In summary, the current study utilized a primarily case-control study design with enhanced video analysis and laboratory reconstruction methods to generate data that will help elucidate which biomechanical parameters best distinguish concussed players from uninjured players in equivalent-force helmet impacts. The accuracy, repeatability, and sensitivity of the reconstruction results were quantitatively evaluated. Through judicious case selection, model-based image matching, and iterative laboratory testing with limbless helmeted dummies, we were able to reconstruct the pre- and post-impact helmet motion of both players with good repeatability and an average absolute error in the helmet velocity changes of 14%. To place this error in context, the effect of concussion on average helmet velocity change (determined from video analysis of game footage) was 36%. The finding that the reconstruction process introduced average absolute errors that were over one third as high as the effect size of concussion is concerning, especially since the reconstruction errors are compounded by video analysis errors.
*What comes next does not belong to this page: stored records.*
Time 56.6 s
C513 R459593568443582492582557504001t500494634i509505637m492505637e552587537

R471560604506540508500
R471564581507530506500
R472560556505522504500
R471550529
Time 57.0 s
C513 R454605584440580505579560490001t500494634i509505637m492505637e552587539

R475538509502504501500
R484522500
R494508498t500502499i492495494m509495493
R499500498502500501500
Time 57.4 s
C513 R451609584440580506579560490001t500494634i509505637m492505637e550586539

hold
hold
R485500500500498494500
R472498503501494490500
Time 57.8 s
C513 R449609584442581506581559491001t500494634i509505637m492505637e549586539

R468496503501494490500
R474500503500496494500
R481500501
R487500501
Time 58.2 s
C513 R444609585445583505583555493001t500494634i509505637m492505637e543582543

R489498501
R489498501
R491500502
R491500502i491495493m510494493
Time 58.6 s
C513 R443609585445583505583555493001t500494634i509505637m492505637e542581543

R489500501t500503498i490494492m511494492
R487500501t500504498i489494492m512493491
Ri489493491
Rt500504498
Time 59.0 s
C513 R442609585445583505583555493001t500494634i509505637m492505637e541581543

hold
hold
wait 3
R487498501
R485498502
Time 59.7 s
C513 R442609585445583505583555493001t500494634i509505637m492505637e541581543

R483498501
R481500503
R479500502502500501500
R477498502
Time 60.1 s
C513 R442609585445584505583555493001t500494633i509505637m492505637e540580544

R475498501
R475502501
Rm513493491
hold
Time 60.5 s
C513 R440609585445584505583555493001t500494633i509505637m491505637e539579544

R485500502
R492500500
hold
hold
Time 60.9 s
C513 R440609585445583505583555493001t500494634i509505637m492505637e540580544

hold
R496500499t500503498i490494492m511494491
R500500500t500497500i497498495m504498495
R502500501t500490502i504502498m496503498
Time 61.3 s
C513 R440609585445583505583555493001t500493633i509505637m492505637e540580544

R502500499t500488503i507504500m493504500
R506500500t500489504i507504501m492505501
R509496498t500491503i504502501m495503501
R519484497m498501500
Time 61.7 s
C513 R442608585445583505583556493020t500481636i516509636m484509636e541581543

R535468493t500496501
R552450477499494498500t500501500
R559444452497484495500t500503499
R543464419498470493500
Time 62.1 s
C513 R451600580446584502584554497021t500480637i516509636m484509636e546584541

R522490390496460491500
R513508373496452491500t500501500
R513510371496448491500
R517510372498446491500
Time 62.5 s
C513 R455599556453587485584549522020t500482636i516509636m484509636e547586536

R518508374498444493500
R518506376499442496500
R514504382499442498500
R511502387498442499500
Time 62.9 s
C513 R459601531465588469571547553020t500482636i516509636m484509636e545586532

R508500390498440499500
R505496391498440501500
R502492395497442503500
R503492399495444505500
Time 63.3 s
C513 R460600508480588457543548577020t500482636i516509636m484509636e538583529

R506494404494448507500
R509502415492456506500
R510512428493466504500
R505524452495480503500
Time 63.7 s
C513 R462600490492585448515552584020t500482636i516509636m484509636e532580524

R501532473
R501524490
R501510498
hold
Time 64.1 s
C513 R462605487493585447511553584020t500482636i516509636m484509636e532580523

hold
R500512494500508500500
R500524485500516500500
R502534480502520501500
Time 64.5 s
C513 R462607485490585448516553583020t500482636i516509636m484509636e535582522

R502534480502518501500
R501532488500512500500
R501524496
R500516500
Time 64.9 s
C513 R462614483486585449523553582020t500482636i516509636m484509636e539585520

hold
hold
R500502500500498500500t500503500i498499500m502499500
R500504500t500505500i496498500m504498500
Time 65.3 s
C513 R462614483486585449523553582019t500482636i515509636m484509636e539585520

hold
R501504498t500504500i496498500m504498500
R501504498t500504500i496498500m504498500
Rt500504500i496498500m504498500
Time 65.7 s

It is likely that other, less rigorous reconstruction methods introduce errors that are considerably higher. There are many technical difficulties in matching the response of a crash test dummy to a football player. Crash tests dummies suitable for reconstructing concussive sports impacts have effectively one size (50th percentile male) and posture, although the addition of a ball joint to the base of the neck in this study expanded the range of possible neck positions. Football players, on the other hand, have a wide range of body sizes, head shapes, and hair styles, as well as widely varying neck postures, limb positions, and muscle forces acting at the time of impact. Given the inherent limitations and relatively high errors associated with laboratory reconstruction methods, wearable sensors and other complementary methods for studying sports concussion biomechanics should also be pursued.